When Support Becomes a Dead End
I tweaked MySQL buffer sizes, disabled unneeded cron jobs, and even temporarily shut down the site to eliminate traffic. The performance issues persisted. No matter how hard I tried to optimize things on my end, I kept hitting a wall.
Eventually, I started collecting more detailed metrics using tools like:
vmstat– to monitor CPU wait times and context switchesiotop– to see which processes were responsible for disk I/Odstat– for a real-time view of CPU, disk, and network stats
The pattern became clear. Disk operations were slowing everything down, and it wasn’t due to application load.
This is where strace came into play.
The Power of strace: System Calls Don’t Lie
strace is a powerful Linux utility that lets you trace system calls and signals of a process. It shows when a process makes a call to the operating system—like opening a file, writing to disk, or waiting for input—and how long each of those calls takes. Essentially, it’s like peeking under the hood of your car while it’s running.
I used it first on a MySQL process and later on a simple script that performed read/write operations. Here’s where things got interesting. I noticed that disk-related system calls (e.g., read, write, fsync) were taking an unusually long time, sometimes several seconds for what should be millisecond operations.
write(3, "data", 4) = 4 <-- this is fine
fsync(3) = 0 <-- this took 3.2 seconds!
That fsync call, which flushes buffered data to disk, was a smoking gun. There’s no reason it should take more than a fraction of a second—unless the storage backend is holding things up.
And when I ran the process during off-peak times versus peak hours, I found that delay times fluctuated wildly, indicating the problem was external, i.e., the block storage system shared with other VPS customers.
Correlating with System-Wide Metrics
To build a more convincing case, I correlated these strace results with system-wide metrics:
- High I/O queue lengths from
iostat -x - Increasing read/write latency patterns even during low CPU load
- Minimal traffic but slow response times—making it unlikely to be app-related
Everything pointed toward disk latency being the root of the problem. To further test it, I created a dummy file and used a simple Python script to write and then flush data repeatedly, measuring the time taken for each operation.
import time
with open("testfile", "w") as f:
start = time.time()
f.write("some test data\n")
f.flush()
os.fsync(f.fileno())
end = time.time()
print(f"Write and fsync took {end - start} seconds")

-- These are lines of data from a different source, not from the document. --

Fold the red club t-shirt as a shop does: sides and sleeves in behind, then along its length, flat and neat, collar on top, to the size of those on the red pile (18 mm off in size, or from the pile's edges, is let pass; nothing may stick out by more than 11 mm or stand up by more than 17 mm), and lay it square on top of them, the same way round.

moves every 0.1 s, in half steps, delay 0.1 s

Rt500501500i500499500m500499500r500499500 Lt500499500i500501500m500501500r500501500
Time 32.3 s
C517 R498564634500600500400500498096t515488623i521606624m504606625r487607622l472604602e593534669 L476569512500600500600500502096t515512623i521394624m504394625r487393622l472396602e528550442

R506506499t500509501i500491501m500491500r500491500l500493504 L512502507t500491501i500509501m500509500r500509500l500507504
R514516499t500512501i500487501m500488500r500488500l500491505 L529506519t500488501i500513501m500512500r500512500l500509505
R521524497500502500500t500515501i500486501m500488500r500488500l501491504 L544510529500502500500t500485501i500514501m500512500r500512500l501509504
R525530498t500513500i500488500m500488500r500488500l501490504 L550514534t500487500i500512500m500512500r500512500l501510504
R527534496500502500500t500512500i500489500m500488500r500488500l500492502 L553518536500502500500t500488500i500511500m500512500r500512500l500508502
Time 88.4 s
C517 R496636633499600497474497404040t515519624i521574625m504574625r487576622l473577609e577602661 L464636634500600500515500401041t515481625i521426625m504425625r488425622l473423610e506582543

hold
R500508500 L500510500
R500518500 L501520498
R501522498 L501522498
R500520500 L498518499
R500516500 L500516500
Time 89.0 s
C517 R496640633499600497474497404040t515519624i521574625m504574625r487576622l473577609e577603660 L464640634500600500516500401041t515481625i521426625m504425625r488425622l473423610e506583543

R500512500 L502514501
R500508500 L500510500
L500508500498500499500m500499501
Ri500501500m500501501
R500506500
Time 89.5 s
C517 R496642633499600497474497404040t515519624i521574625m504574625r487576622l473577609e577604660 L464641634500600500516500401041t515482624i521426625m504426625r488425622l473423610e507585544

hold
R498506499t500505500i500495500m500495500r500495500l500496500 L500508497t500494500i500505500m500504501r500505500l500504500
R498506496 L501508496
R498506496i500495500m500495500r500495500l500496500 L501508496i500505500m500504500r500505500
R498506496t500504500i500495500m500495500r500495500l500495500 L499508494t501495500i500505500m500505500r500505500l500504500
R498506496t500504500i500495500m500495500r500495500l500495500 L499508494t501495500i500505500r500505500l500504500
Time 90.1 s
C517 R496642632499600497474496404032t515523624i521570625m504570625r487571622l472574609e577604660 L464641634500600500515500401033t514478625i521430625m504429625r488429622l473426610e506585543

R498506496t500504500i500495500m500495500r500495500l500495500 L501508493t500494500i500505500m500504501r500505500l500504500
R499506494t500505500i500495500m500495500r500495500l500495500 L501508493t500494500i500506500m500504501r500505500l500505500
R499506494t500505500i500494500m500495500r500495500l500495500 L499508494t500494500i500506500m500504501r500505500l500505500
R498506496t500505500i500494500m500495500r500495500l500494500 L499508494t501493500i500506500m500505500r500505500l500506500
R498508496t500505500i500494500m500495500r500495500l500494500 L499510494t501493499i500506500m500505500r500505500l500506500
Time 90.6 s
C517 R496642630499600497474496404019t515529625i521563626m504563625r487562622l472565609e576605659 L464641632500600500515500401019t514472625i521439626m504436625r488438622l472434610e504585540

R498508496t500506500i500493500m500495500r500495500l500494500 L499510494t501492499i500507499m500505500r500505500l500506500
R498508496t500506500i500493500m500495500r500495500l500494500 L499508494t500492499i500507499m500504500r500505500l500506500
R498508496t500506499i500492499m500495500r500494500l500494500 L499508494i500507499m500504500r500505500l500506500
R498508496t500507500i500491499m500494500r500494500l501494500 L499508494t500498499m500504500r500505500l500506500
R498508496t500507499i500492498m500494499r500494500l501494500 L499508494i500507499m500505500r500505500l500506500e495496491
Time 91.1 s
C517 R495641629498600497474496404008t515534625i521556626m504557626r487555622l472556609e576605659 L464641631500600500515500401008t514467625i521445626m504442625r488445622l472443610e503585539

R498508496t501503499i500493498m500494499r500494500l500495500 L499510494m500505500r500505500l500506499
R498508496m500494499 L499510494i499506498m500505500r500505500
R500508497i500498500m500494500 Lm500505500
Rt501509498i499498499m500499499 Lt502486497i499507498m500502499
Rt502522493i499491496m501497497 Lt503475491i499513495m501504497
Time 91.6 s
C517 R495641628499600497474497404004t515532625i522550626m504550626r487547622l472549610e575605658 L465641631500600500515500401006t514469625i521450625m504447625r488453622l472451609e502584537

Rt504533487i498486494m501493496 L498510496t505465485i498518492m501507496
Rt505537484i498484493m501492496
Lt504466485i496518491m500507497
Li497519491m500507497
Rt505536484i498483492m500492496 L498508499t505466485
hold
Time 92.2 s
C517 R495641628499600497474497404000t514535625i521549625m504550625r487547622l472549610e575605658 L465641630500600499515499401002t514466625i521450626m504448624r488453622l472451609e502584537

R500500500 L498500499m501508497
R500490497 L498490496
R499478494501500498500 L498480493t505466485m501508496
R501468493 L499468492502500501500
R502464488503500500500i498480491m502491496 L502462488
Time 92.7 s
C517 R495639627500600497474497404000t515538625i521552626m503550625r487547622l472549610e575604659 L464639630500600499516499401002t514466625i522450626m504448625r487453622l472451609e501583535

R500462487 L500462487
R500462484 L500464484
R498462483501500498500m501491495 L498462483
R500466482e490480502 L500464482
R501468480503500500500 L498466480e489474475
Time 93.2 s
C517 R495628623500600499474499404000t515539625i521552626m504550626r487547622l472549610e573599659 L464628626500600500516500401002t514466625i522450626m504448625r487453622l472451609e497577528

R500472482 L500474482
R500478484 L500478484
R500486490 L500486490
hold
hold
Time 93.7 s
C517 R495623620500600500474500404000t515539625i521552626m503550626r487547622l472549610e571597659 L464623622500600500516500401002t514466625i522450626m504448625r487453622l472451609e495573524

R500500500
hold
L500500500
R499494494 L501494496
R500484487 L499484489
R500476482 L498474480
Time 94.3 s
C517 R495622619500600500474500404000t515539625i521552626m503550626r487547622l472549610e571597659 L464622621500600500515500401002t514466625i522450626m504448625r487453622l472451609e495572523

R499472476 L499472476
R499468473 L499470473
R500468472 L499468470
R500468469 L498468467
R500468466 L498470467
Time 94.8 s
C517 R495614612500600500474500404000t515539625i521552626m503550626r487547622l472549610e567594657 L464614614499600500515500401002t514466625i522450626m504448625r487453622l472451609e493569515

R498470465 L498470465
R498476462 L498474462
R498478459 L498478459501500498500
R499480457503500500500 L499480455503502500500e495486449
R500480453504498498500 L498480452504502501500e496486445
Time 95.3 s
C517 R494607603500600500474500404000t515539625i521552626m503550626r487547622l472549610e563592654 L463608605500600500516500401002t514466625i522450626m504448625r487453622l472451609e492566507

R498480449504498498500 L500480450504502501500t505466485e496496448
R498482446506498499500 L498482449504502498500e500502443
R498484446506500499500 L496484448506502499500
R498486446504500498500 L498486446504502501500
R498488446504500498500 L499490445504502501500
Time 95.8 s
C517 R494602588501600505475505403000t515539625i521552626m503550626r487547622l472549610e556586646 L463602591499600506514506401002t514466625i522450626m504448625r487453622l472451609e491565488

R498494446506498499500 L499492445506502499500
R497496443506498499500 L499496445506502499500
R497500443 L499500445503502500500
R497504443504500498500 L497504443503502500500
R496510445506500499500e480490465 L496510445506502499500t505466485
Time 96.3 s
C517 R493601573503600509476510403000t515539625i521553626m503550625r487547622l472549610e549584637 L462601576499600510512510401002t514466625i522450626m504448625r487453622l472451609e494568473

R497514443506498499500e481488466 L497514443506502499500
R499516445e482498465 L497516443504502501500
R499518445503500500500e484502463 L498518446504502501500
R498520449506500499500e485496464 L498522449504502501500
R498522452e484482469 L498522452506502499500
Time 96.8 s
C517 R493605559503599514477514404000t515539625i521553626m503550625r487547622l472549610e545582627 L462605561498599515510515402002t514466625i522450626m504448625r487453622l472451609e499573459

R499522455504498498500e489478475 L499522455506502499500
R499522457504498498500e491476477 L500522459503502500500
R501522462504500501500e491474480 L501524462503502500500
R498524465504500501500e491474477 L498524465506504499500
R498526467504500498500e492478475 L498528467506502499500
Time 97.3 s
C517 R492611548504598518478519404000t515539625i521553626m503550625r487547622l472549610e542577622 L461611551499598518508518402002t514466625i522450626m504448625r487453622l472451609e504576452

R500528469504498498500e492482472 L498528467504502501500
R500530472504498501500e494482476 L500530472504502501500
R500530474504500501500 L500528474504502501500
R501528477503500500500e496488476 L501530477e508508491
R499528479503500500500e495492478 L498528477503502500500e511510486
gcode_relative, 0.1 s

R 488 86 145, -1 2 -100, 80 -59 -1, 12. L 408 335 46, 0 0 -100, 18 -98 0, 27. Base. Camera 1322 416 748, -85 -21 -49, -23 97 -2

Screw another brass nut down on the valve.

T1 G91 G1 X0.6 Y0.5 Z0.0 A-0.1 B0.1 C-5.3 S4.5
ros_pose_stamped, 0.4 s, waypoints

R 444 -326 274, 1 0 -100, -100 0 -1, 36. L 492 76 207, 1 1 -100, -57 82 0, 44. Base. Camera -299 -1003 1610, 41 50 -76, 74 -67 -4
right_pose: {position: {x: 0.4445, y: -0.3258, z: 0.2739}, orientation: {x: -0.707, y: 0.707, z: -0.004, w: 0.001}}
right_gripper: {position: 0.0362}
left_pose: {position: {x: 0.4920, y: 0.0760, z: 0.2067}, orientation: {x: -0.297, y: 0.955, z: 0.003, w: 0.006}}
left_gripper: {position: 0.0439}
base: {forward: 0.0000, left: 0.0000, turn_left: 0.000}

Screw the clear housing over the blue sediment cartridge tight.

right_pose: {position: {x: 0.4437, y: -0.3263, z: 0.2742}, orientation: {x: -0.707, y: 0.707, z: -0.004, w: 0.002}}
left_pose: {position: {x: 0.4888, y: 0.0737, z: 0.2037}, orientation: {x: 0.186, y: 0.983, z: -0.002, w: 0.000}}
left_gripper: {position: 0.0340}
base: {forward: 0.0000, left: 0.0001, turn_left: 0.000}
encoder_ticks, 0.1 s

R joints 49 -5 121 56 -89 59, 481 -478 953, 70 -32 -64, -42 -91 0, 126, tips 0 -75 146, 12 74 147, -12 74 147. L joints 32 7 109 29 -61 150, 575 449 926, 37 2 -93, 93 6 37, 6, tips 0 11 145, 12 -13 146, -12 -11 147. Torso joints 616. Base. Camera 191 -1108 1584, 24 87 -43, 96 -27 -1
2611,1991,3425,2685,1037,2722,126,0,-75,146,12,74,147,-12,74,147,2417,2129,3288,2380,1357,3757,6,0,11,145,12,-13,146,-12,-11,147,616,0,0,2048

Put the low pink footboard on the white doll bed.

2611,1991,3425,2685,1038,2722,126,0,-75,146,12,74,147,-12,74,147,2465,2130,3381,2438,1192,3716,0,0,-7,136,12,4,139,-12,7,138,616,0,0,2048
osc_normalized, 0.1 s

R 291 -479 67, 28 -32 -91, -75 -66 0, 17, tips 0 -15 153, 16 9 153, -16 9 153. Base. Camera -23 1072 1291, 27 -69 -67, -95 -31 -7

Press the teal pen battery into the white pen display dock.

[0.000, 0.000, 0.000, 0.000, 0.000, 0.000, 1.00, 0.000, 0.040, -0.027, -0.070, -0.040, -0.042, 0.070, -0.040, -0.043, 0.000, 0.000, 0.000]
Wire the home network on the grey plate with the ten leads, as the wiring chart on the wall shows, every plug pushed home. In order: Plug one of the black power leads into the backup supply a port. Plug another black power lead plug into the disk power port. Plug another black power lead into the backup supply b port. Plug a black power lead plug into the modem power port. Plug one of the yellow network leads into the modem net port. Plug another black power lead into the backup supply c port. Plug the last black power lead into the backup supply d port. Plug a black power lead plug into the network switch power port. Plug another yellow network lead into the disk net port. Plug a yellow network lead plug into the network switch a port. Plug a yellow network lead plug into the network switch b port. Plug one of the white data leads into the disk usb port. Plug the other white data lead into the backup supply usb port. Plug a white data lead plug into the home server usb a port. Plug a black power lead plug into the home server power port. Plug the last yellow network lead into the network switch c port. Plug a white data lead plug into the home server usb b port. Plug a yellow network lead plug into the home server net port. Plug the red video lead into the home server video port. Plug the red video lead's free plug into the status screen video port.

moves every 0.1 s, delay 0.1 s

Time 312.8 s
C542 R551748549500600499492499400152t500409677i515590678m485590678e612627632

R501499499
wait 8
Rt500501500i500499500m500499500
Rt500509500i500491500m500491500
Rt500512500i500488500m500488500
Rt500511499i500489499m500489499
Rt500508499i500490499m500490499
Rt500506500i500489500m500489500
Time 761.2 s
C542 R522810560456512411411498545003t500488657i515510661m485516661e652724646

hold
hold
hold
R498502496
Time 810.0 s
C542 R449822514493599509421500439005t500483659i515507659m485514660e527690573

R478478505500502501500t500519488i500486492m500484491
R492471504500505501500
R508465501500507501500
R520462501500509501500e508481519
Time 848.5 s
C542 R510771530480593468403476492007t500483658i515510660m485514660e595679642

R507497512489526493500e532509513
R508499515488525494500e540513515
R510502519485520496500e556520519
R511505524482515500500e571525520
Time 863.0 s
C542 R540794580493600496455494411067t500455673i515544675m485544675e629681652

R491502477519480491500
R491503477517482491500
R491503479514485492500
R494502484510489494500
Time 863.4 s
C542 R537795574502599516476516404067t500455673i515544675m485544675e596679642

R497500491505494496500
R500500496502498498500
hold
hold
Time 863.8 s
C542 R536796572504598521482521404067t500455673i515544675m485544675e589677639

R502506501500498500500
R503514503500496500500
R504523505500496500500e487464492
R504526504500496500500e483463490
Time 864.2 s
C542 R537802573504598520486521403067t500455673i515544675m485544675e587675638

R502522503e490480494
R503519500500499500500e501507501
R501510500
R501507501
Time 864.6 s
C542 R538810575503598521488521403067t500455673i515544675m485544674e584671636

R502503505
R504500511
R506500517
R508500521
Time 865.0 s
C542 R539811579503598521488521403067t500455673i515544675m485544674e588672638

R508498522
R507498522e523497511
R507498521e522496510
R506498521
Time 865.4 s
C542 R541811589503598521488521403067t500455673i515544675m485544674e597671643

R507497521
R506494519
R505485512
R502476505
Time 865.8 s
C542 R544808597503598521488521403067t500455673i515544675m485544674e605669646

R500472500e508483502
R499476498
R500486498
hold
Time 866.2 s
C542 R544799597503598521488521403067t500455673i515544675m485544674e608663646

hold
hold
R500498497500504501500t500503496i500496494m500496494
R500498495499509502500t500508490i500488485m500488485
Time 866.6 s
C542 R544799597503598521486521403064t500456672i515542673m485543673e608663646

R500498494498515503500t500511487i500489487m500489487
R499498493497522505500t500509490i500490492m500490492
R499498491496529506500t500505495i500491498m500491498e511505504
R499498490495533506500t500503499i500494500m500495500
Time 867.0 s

During peak hours, that operation took anywhere from 1.5 to 4 seconds. During off-hours—just 0.01 to 0.03 seconds. That variability screamed “shared resource bottleneck.”
Pushing Back with Evidence
Armed with logs, syscalls, and measurements from multiple tools, I composed a detailed support ticket. I included:
- Evidence from
straceshowing delayed disk operations - Time-correlated
iostatdata showing high I/O wait and queue length - Custom script outputs demonstrating block storage performance degradation
Only then did the tone change. Support escalated the case and admitted they were aware of degraded performance on one of their storage nodes. They moved my VPS to a different block device, and like magic, the performance issues vanished.
No more sluggish database responses. No more prolonged writes. CPU usage normalized. I/O wait dropped to manageable levels. Everything worked as expected again.
Key Lessons for VPS Users
Whether you’re running a simple blog, a SaaS app, or a production database, these are key takeaways:
- Hosting providers often assume the problem is your fault. Always collect your own metrics before accepting their verdict.
- Understand the difference between CPU usage and I/O wait. High CPU is often your code, but high I/O wait is usually the storage backend or file system behavior.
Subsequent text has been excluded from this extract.